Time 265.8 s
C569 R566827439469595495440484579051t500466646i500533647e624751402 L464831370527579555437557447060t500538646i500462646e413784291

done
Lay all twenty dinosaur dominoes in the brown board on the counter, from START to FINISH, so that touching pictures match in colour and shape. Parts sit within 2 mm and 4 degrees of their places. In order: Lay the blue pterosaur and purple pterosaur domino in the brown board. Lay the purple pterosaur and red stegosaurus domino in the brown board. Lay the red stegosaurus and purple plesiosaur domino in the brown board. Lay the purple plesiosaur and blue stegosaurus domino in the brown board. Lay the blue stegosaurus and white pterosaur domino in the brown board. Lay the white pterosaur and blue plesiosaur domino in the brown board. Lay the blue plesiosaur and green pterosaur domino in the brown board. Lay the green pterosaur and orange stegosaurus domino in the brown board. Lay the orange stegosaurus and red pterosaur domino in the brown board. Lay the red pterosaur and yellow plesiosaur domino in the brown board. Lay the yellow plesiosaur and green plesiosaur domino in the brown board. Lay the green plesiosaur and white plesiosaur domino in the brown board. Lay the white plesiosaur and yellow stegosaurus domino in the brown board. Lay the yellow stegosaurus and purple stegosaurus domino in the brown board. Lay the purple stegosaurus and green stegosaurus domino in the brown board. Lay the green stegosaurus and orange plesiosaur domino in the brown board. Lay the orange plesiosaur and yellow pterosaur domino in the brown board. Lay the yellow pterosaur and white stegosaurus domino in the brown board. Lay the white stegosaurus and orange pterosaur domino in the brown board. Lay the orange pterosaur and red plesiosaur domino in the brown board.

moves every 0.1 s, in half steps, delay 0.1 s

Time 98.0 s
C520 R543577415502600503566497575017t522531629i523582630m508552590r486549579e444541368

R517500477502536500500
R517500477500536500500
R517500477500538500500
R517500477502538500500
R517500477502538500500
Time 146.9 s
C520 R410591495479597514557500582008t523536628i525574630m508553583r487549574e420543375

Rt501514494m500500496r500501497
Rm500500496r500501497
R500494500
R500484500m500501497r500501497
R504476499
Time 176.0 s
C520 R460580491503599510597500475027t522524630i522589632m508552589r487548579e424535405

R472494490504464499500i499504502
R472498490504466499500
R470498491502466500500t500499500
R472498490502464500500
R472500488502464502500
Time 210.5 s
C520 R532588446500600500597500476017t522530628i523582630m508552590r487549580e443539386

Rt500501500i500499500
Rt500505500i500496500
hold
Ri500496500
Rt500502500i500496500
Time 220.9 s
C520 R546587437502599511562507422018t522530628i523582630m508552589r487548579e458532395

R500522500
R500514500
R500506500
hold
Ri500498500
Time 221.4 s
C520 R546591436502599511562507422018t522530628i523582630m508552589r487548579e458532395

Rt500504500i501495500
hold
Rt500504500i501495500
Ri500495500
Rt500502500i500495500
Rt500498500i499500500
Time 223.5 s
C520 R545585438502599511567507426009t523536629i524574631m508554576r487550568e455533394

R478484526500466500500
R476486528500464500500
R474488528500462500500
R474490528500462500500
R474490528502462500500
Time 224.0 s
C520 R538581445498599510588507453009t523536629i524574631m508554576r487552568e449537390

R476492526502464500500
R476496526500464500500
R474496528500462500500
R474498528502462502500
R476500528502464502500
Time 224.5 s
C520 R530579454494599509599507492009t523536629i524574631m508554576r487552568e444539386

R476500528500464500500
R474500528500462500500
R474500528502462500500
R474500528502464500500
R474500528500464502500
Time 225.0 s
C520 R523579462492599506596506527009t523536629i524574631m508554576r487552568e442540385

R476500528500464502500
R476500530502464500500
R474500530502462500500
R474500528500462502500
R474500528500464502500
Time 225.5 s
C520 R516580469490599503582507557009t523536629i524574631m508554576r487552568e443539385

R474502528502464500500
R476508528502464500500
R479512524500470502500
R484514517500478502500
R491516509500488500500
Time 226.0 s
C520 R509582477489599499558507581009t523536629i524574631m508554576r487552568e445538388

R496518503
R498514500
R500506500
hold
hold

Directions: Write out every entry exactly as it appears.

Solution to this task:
Time 265.8 s
C569 R566827439469595495440484579051t500466646i500533647e624751402 L464831370527579555437557447060t500538646i500462646e413784291

done
Lay all twenty dinosaur dominoes in the brown board on the counter, from START to FINISH, so that touching pictures match in colour and shape. Parts sit within 2 mm and 4 degrees of their places. In order: Lay the blue pterosaur and purple pterosaur domino in the brown board. Lay the purple pterosaur and red stegosaurus domino in the brown board. Lay the red stegosaurus and purple plesiosaur domino in the brown board. Lay the purple plesiosaur and blue stegosaurus domino in the brown board. Lay the blue stegosaurus and white pterosaur domino in the brown board. Lay the white pterosaur and blue plesiosaur domino in the brown board. Lay the blue plesiosaur and green pterosaur domino in the brown board. Lay the green pterosaur and orange stegosaurus domino in the brown board. Lay the orange stegosaurus and red pterosaur domino in the brown board. Lay the red pterosaur and yellow plesiosaur domino in the brown board. Lay the yellow plesiosaur and green plesiosaur domino in the brown board. Lay the green plesiosaur and white plesiosaur domino in the brown board. Lay the white plesiosaur and yellow stegosaurus domino in the brown board. Lay the yellow stegosaurus and purple stegosaurus domino in the brown board. Lay the purple stegosaurus and green stegosaurus domino in the brown board. Lay the green stegosaurus and orange plesiosaur domino in the brown board. Lay the orange plesiosaur and yellow pterosaur domino in the brown board. Lay the yellow pterosaur and white stegosaurus domino in the brown board. Lay the white stegosaurus and orange pterosaur domino in the brown board. Lay the orange pterosaur and red plesiosaur domino in the brown board.

moves every 0.1 s, in half steps, delay 0.1 s

Time 98.0 s
C520 R543577415502600503566497575017t522531629i523582630m508552590r486549579e444541368

R517500477502536500500
R517500477500536500500
R517500477500538500500
R517500477502538500500
R517500477502538500500
Time 146.9 s
C520 R410591495479597514557500582008t523536628i525574630m508553583r487549574e420543375

Rt501514494m500500496r500501497
Rm500500496r500501497
R500494500
R500484500m500501497r500501497
R504476499
Time 176.0 s
C520 R460580491503599510597500475027t522524630i522589632m508552589r487548579e424535405

R472494490504464499500i499504502
R472498490504466499500
R470498491502466500500t500499500
R472498490502464500500
R472500488502464502500
Time 210.5 s
C520 R532588446500600500597500476017t522530628i523582630m508552590r487549580e443539386

Rt500501500i500499500
Rt500505500i500496500
hold
Ri500496500
Rt500502500i500496500
Time 220.9 s
C520 R546587437502599511562507422018t522530628i523582630m508552589r487548579e458532395

R500522500
R500514500
R500506500
hold
Ri500498500
Time 221.4 s
C520 R546591436502599511562507422018t522530628i523582630m508552589r487548579e458532395

Rt500504500i501495500
hold
Rt500504500i501495500
Ri500495500
Rt500502500i500495500
Rt500498500i499500500
Time 223.5 s
C520 R545585438502599511567507426009t523536629i524574631m508554576r487550568e455533394

R478484526500466500500
R476486528500464500500
R474488528500462500500
R474490528500462500500
R474490528502462500500
Time 224.0 s
C520 R538581445498599510588507453009t523536629i524574631m508554576r487552568e449537390

R476492526502464500500
R476496526500464500500
R474496528500462500500
R474498528502462502500
R476500528502464502500
Time 224.5 s
C520 R530579454494599509599507492009t523536629i524574631m508554576r487552568e444539386

R476500528500464500500
R474500528500462500500
R474500528502462500500
R474500528502464500500
R474500528500464502500
Time 225.0 s
C520 R523579462492599506596506527009t523536629i524574631m508554576r487552568e442540385

R476500528500464502500
R476500530502464500500
R474500530502462500500
R474500528500462502500
R474500528500464502500
Time 225.5 s
C520 R516580469490599503582507557009t523536629i524574631m508554576r487552568e443539385

R474502528502464500500
R476508528502464500500
R479512524500470502500
R484514517500478502500
R491516509500488500500
Time 226.0 s
C520 R509582477489599499558507581009t523536629i524574631m508554576r487552568e445538388

R496518503
R498514500
R500506500
hold
hold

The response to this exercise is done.